Hmmm, now what? Let's start trying to reduce the number of function calls we make. It seems logical to think that if we can reduce the number of function calls, we should see some improvements in execution time. First, patterns and function calls do not work the same in the IECS. Function calls require overhead in setting up and executing. Patterns are more "native" if you will to the engine. All of our rules above have a TEST pattern which ANDs two other tests together. By their nature, rule patterns are implicit ANDs. Perhaps, we can break up the TEST pattern once more into 2 TEST patterns ("Simple ES, Share Patterns (3).ie"). This will get rid of one AND function call. Let's try it... Hey! This actually worked! Changing all the rules and executing, we see a speed boost of 37% over the original expert system!

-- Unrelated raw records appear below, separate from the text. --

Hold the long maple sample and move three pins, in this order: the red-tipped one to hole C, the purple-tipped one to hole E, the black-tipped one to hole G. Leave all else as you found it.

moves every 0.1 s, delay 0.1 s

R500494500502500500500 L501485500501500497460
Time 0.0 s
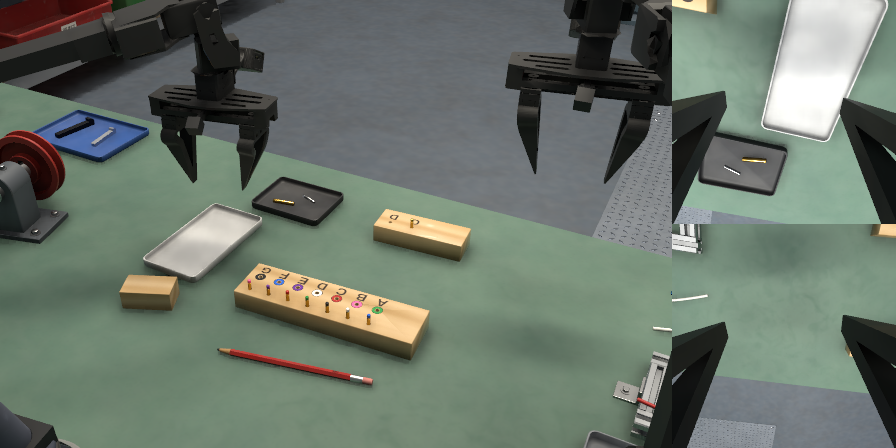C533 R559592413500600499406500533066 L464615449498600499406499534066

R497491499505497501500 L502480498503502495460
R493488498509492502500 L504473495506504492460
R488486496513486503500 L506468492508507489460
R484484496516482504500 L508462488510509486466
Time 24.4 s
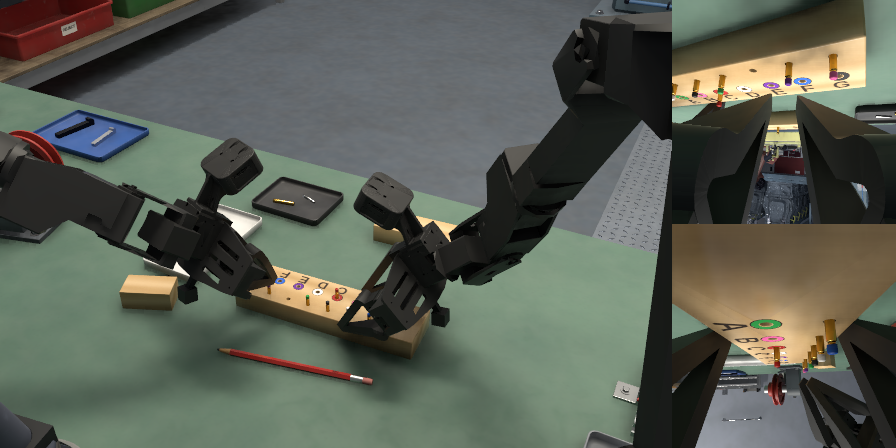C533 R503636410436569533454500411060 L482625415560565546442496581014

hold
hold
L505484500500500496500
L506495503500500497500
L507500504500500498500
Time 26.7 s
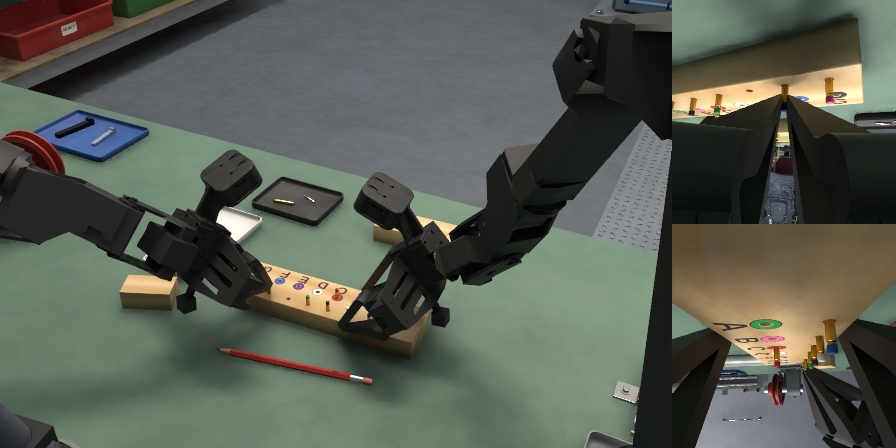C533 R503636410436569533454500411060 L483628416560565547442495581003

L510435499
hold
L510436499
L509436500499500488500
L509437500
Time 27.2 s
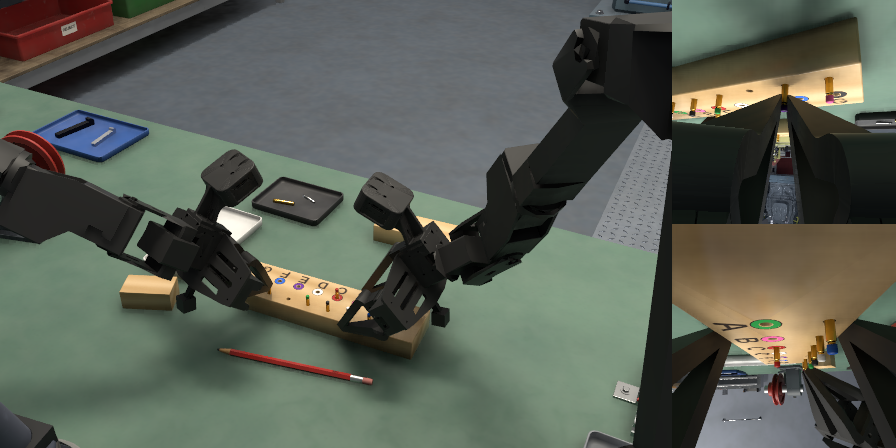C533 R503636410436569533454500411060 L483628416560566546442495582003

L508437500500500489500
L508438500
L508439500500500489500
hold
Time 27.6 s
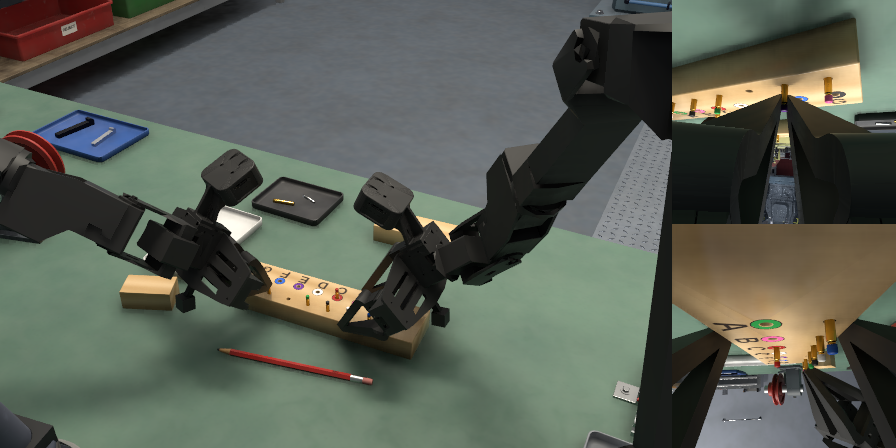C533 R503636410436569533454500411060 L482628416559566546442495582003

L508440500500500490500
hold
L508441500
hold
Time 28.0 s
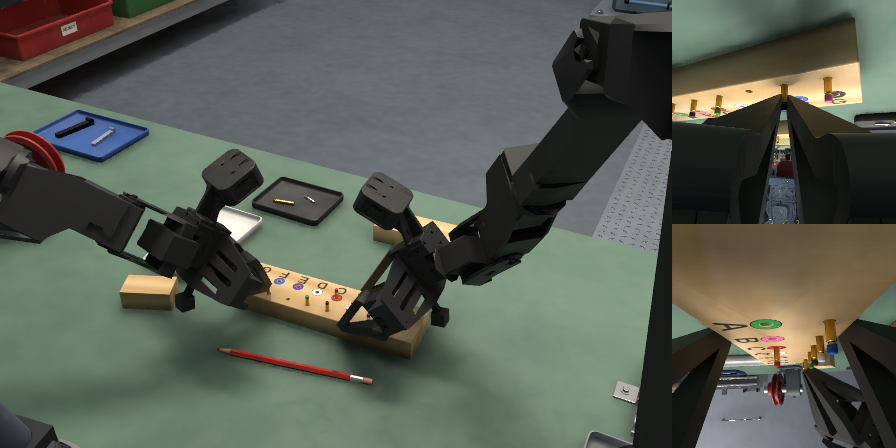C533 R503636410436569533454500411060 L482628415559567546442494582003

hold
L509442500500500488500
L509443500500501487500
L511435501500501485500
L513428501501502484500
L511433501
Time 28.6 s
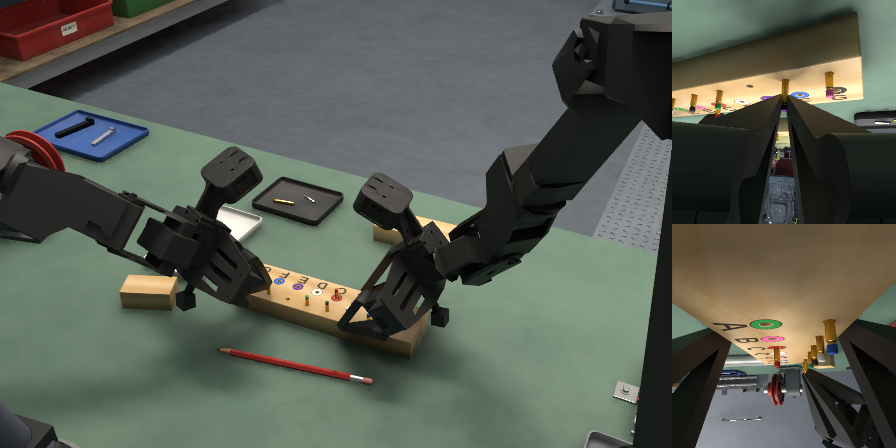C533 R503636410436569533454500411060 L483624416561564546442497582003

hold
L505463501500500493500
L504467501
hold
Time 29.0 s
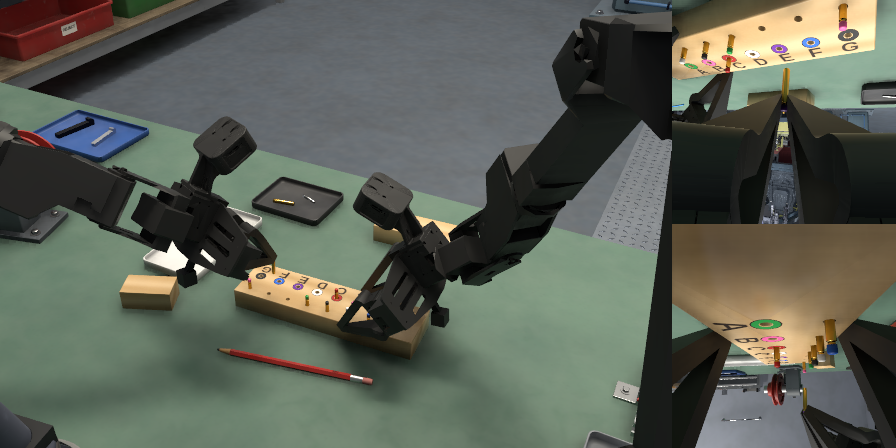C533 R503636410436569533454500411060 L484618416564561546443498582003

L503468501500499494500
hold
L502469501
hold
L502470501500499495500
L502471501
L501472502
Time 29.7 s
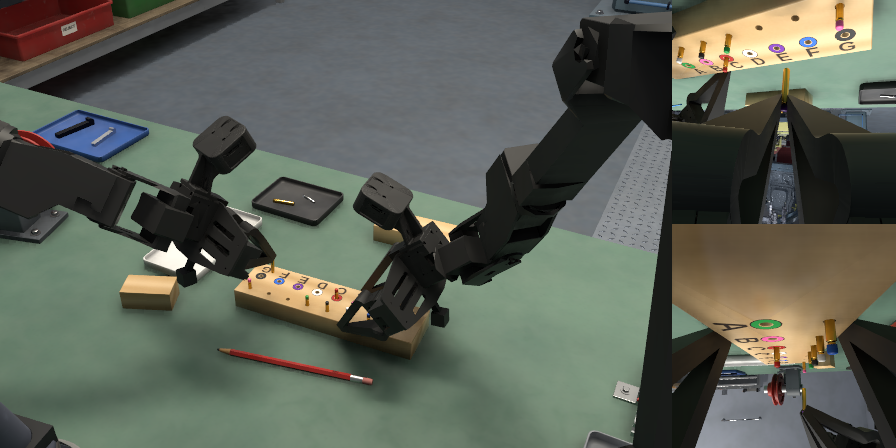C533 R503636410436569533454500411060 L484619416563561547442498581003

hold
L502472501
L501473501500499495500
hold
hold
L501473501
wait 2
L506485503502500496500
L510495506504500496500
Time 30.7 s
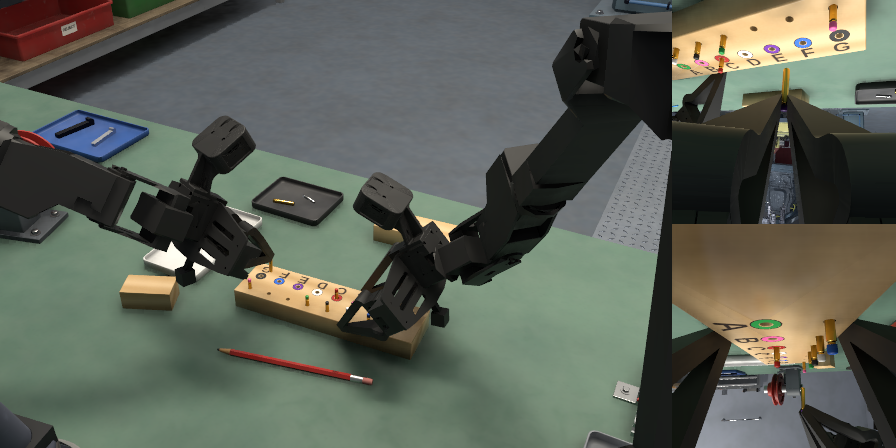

Use the structure of your expert system to reduce function calls and other overhead

Now, let's go back to the drawing board a little bit and think "big picture" a little. Every rule in our expert system checks to ensure that the value in the "number" fact is in actuality a number. We are writing the expert system so we could just assume we know that this will always be a number and just get rid of the (numberp ?n) TEST pattern. However, this could be dangerous in the future if we modify our expert system and start overloading the number fact. Or, we may add in something to query the user for the original number. What if the user doesn't put in a number? The number fact won't detect it. So, let's be safe. Let's rethink the structure of our expert system to maker it safer and faster.

Instead of using an ordered fact with one multislot, let's define an unordered fact with one INTEGER slot. This slot will automatically enforce type safety, allow us to get rid of our numberp function calls in every rule, and avoid the overhead of a multislot compared to a slot. Our new fact template for num will look like:

(deftemplate num (slot n0 (type INTEGER)))

The rules will now reference the n0 slot and we get rid of the numberp TEST pattern:

(defrule match-and-add-01

"match numbers and add 1"

?f1 <- (num (n0 ?n))

(test (and (>= ?n 0) (< ?n 100)))

(modify ?f1 (n0 (+ ?n 1) ))

)

Let's change the rest of the rules ("Simple ES, Slots and TEST Patterns.ie"), load the expert system, and test it. Wow! 69% faster than the original! We have come far from our original expert system.

Don't carry around unused information

Right now, we need to pause to discuss something that does not apply to our current expert system but can easily occur in yours. Many expert systems will have facts with a massive number of facts. For example, a personnel expert system may have slots for ID, First Name, Middle Name, Last Name, Address, Phone Number, Fax Number, Cell Number, salary, tips, Mother's Maiden Name, et cetera, et cetera, et cetera. On the surface it makes sense. Keep all the data together in one place.

However, these same expert systems often have rules that deal with only a few of the slots of these massive facts. Even though they are not used, the inference engine needs to carry around and duplicate these large facts. Not only do they consume a lot of memory, they also consume a lot of processor time. If you are concerned about memory or speed, don't carry around unused slots! Only keep the slots that you use and that help make the fact unique (such as ID). If you absolutely must have access to that information (perhaps for one rule invocation at the end which summarizes the expert system results), write a user function that accepts the ID and returns this extra information.

For example, we took the above expert system, "Simple ES, Slots and TEST Patterns.ie" and just added 30 more slots to the fact template. If you run this expert system, it is almost TWICE as slow, just from adding those slots!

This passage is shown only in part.